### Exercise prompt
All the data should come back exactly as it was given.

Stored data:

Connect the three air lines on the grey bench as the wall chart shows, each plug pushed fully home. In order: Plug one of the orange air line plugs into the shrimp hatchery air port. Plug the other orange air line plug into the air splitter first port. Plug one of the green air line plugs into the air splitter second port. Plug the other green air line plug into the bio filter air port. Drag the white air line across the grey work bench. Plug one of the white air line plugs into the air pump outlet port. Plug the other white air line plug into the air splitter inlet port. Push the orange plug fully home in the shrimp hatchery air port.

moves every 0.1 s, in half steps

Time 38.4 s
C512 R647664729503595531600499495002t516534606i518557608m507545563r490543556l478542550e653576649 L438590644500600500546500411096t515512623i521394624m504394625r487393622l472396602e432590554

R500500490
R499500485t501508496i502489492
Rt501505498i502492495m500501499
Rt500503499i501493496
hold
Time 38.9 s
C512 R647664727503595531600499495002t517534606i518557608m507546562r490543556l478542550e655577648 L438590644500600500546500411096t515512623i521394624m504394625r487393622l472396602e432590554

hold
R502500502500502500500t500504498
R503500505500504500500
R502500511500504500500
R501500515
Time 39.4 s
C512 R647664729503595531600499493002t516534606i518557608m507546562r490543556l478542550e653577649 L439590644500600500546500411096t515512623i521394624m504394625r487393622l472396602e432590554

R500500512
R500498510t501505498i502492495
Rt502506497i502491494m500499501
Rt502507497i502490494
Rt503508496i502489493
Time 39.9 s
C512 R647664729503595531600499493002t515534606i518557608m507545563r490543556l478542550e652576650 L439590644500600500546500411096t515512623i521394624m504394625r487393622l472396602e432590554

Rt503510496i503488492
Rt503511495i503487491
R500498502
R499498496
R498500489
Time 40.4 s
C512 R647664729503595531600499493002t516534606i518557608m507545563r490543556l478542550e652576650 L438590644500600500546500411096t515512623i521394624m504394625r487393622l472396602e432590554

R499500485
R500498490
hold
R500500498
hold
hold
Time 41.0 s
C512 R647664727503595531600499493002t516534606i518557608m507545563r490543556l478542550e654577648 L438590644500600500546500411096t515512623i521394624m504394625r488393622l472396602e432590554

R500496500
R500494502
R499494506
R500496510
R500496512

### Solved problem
Connect the three air lines on the grey bench as the wall chart shows, each plug pushed fully home. In order: Plug one of the orange air line plugs into the shrimp hatchery air port. Plug the other orange air line plug into the air splitter first port. Plug one of the green air line plugs into the air splitter second port. Plug the other green air line plug into the bio filter air port. Drag the white air line across the grey work bench. Plug one of the white air line plugs into the air pump outlet port. Plug the other white air line plug into the air splitter inlet port. Push the orange plug fully home in the shrimp hatchery air port.

moves every 0.1 s, in half steps

Time 38.4 s
C512 R647664729503595531600499495002t516534606i518557608m507545563r490543556l478542550e653576649 L438590644500600500546500411096t515512623i521394624m504394625r487393622l472396602e432590554

R500500490
R499500485t501508496i502489492
Rt501505498i502492495m500501499
Rt500503499i501493496
hold
Time 38.9 s
C512 R647664727503595531600499495002t517534606i518557608m507546562r490543556l478542550e655577648 L438590644500600500546500411096t515512623i521394624m504394625r487393622l472396602e432590554

hold
R502500502500502500500t500504498
R503500505500504500500
R502500511500504500500
R501500515
Time 39.4 s
C512 R647664729503595531600499493002t516534606i518557608m507546562r490543556l478542550e653577649 L439590644500600500546500411096t515512623i521394624m504394625r487393622l472396602e432590554

R500500512
R500498510t501505498i502492495
Rt502506497i502491494m500499501
Rt502507497i502490494
Rt503508496i502489493
Time 39.9 s
C512 R647664729503595531600499493002t515534606i518557608m507545563r490543556l478542550e652576650 L439590644500600500546500411096t515512623i521394624m504394625r487393622l472396602e432590554

Rt503510496i503488492
Rt503511495i503487491
R500498502
R499498496
R498500489
Time 40.4 s
C512 R647664729503595531600499493002t516534606i518557608m507545563r490543556l478542550e652576650 L438590644500600500546500411096t515512623i521394624m504394625r487393622l472396602e432590554

R499500485
R500498490
hold
R500500498
hold
hold
Time 41.0 s
C512 R647664727503595531600499493002t516534606i518557608m507545563r490543556l478542550e654577648 L438590644500600500546500411096t515512623i521394624m504394625r488393622l472396602e432590554

R500496500
R500494502
R499494506
R500496510
R500496512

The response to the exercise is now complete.